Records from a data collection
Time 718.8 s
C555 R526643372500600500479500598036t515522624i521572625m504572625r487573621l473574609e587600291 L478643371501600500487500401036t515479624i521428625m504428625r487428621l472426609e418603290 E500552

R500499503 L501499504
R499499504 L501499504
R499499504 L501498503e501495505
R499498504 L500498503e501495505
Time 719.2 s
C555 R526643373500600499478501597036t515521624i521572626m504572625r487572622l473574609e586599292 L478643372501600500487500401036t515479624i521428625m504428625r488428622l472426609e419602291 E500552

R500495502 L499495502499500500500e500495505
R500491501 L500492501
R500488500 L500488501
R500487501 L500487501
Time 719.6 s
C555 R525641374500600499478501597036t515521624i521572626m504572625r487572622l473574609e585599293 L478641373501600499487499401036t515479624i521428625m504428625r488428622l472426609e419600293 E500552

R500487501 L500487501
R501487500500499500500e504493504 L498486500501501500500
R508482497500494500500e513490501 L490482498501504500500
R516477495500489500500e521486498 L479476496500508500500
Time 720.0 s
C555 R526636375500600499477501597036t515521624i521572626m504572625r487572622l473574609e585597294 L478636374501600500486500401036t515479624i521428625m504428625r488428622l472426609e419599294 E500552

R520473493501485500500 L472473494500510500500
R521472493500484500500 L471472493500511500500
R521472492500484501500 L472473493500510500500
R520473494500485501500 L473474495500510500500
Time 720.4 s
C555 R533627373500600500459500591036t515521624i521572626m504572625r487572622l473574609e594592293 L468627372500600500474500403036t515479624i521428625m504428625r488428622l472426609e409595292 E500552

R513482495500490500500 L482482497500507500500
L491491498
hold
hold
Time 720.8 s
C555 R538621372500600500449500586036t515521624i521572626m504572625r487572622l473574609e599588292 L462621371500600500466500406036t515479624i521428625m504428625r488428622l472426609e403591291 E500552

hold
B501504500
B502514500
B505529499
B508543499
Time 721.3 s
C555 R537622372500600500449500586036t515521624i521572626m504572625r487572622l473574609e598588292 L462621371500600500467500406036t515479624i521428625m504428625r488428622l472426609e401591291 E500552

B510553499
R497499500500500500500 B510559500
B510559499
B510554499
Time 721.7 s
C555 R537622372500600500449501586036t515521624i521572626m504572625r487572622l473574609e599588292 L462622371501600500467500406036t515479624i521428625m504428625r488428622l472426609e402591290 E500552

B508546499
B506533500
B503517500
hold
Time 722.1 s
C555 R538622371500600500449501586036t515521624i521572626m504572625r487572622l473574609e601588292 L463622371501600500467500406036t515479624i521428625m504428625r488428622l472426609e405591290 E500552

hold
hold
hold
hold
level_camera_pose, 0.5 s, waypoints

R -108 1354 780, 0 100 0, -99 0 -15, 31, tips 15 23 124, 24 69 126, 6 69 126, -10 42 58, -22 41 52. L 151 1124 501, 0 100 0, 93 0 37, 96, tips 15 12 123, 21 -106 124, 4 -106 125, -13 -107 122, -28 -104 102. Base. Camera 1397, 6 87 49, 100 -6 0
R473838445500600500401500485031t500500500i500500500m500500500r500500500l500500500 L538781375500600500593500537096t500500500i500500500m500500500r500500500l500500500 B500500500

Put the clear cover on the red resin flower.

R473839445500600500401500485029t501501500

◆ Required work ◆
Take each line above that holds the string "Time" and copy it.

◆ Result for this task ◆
Time 718.8 s
Time 719.2 s
Time 719.6 s
Time 720.0 s
Time 720.4 s
Time 720.8 s
Time 721.3 s
Time 721.7 s
Time 722.1 s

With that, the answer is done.